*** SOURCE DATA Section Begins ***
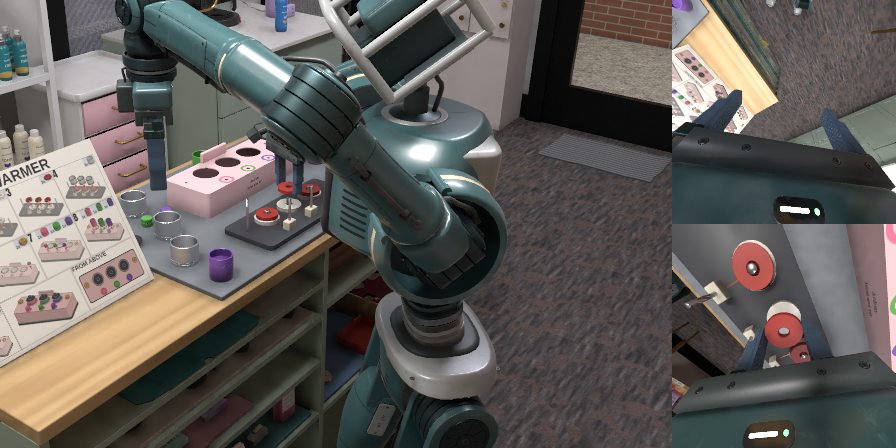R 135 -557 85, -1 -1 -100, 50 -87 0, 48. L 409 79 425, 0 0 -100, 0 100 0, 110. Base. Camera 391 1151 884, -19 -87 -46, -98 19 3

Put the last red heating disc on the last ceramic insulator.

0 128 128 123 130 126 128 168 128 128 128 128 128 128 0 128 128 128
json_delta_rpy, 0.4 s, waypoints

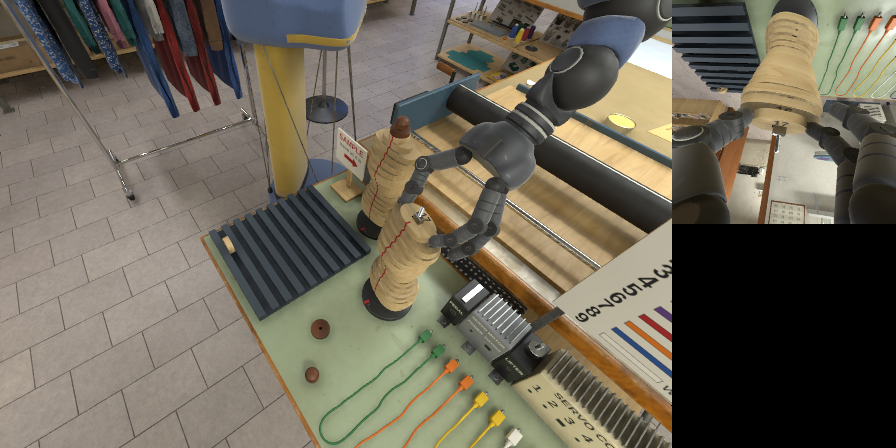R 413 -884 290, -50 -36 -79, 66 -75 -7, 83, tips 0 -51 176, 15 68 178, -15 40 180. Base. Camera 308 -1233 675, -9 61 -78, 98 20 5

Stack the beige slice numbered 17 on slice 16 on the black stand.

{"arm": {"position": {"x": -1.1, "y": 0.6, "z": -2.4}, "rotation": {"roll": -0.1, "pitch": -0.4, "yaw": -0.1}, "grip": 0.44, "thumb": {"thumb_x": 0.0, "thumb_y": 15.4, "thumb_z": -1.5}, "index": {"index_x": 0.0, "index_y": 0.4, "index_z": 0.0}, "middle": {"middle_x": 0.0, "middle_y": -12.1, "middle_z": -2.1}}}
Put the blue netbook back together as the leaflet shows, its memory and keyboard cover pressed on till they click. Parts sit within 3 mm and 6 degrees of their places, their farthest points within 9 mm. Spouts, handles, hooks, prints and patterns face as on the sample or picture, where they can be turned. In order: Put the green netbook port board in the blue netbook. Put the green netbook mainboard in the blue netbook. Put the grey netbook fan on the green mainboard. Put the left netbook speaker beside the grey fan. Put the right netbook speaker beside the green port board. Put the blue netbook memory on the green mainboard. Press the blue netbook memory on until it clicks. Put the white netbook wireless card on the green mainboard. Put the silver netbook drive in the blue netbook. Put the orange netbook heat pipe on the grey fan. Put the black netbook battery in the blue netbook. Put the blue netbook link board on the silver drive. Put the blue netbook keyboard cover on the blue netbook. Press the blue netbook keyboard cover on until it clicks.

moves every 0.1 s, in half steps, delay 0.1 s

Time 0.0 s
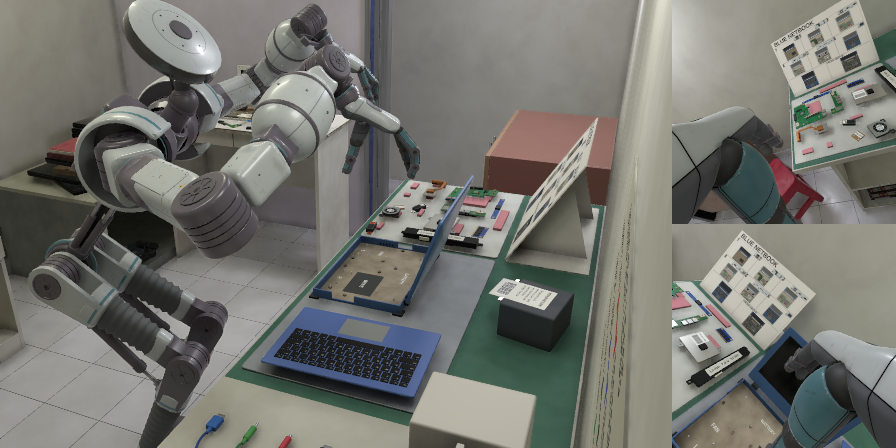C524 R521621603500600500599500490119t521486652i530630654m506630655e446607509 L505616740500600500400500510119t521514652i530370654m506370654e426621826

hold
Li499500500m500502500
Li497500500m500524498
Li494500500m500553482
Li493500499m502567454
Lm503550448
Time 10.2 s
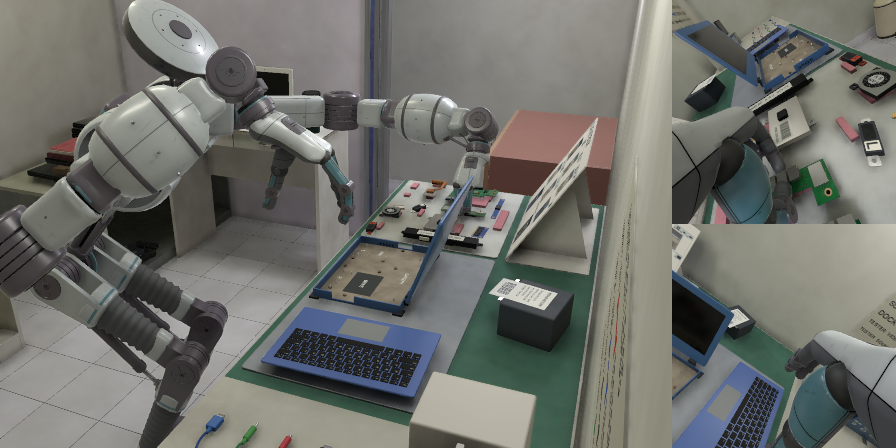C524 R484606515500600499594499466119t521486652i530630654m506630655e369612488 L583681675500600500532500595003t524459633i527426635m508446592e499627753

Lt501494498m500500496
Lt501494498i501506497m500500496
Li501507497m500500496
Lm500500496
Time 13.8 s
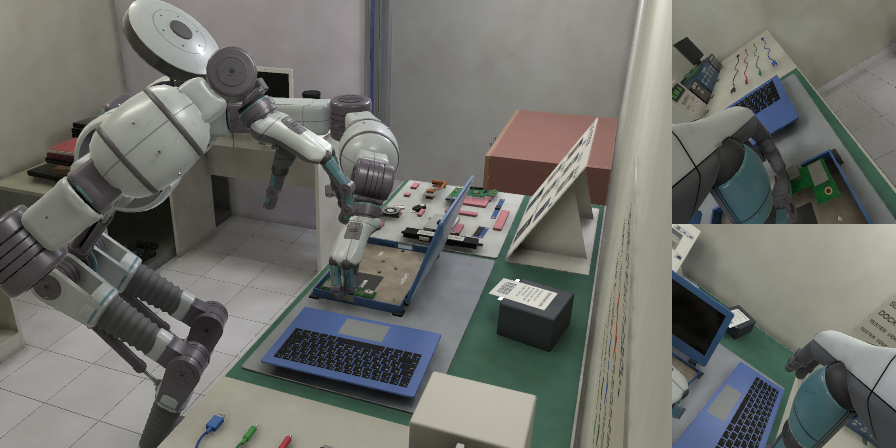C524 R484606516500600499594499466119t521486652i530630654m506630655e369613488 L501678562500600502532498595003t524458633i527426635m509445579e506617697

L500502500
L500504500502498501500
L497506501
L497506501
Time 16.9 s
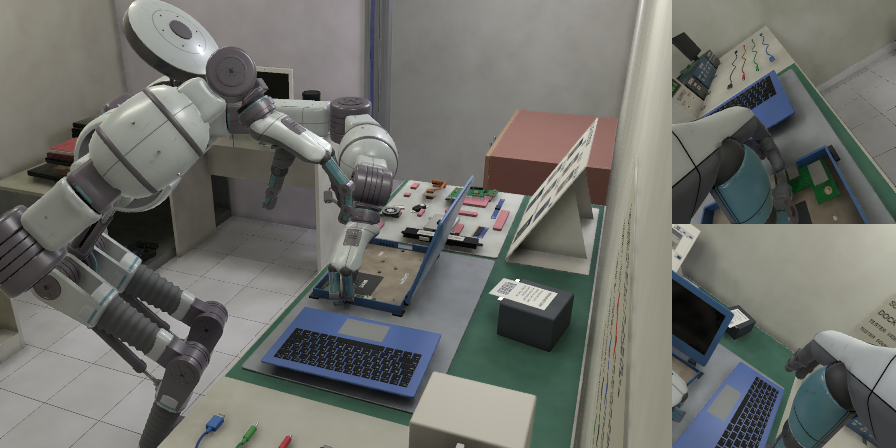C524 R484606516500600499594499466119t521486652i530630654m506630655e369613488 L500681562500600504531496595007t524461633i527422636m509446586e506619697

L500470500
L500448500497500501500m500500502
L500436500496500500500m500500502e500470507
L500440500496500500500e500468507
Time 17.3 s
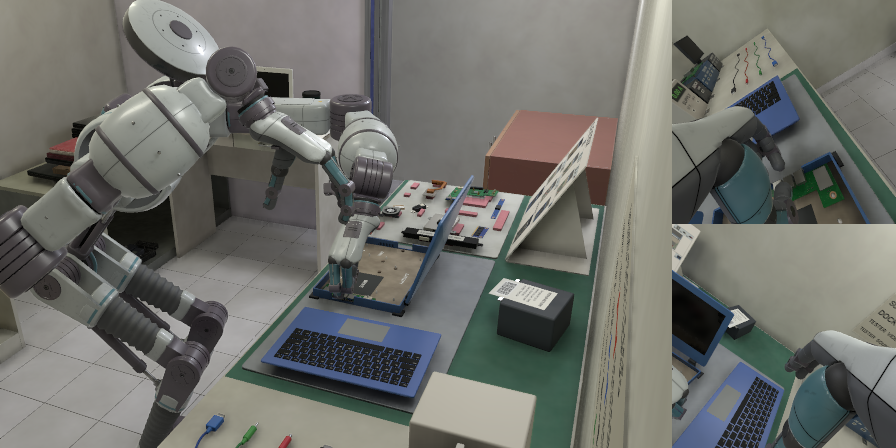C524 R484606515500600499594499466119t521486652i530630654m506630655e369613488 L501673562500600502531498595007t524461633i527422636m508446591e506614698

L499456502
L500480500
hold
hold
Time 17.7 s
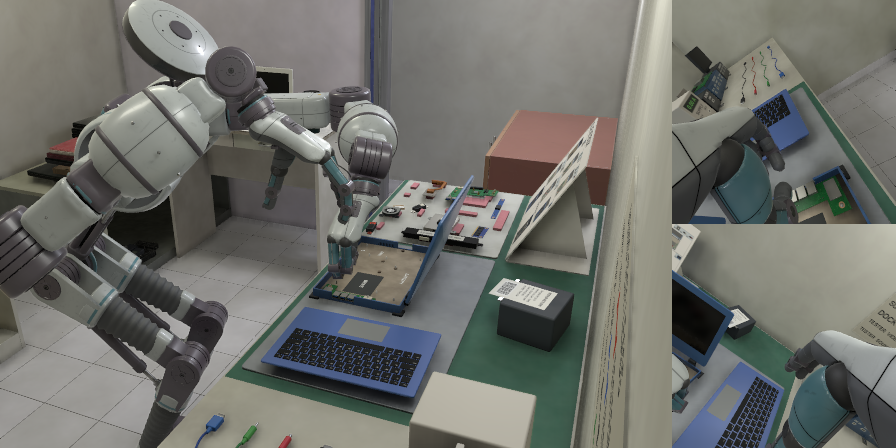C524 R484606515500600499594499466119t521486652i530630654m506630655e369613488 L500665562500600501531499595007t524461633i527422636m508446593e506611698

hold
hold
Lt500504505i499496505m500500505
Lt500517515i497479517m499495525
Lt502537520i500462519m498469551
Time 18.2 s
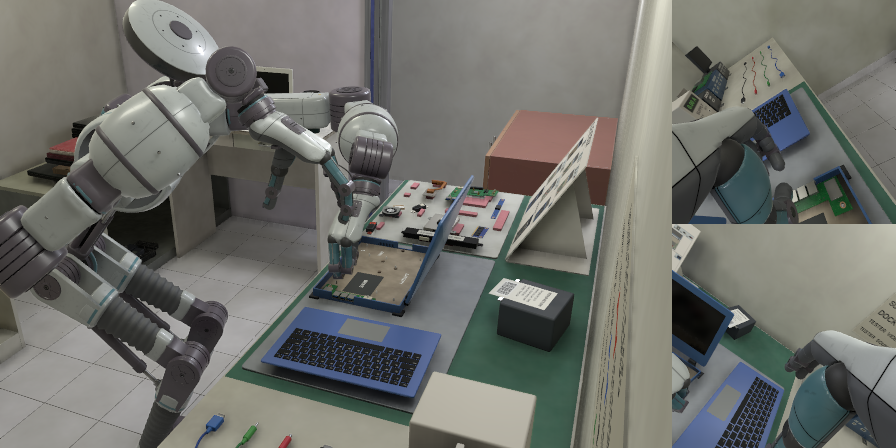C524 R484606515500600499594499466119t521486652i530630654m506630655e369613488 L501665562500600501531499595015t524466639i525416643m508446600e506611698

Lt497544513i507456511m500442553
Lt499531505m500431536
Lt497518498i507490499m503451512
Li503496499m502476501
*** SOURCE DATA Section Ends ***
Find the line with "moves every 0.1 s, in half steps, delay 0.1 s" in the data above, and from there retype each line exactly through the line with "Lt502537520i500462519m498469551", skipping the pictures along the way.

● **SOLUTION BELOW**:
moves every 0.1 s, in half steps, delay 0.1 s

Time 0.0 s
C524 R521621603500600500599500490119t521486652i530630654m506630655e446607509 L505616740500600500400500510119t521514652i530370654m506370654e426621826

hold
Li499500500m500502500
Li497500500m500524498
Li494500500m500553482
Li493500499m502567454
Lm503550448
Time 10.2 s
C524 R484606515500600499594499466119t521486652i530630654m506630655e369612488 L583681675500600500532500595003t524459633i527426635m508446592e499627753

Lt501494498m500500496
Lt501494498i501506497m500500496
Li501507497m500500496
Lm500500496
Time 13.8 s
C524 R484606516500600499594499466119t521486652i530630654m506630655e369613488 L501678562500600502532498595003t524458633i527426635m509445579e506617697

L500502500
L500504500502498501500
L497506501
L497506501
Time 16.9 s
C524 R484606516500600499594499466119t521486652i530630654m506630655e369613488 L500681562500600504531496595007t524461633i527422636m509446586e506619697

L500470500
L500448500497500501500m500500502
L500436500496500500500m500500502e500470507
L500440500496500500500e500468507
Time 17.3 s
C524 R484606515500600499594499466119t521486652i530630654m506630655e369613488 L501673562500600502531498595007t524461633i527422636m508446591e506614698

L499456502
L500480500
hold
hold
Time 17.7 s
C524 R484606515500600499594499466119t521486652i530630654m506630655e369613488 L500665562500600501531499595007t524461633i527422636m508446593e506611698

hold
hold
Lt500504505i499496505m500500505
Lt500517515i497479517m499495525
Lt502537520i500462519m498469551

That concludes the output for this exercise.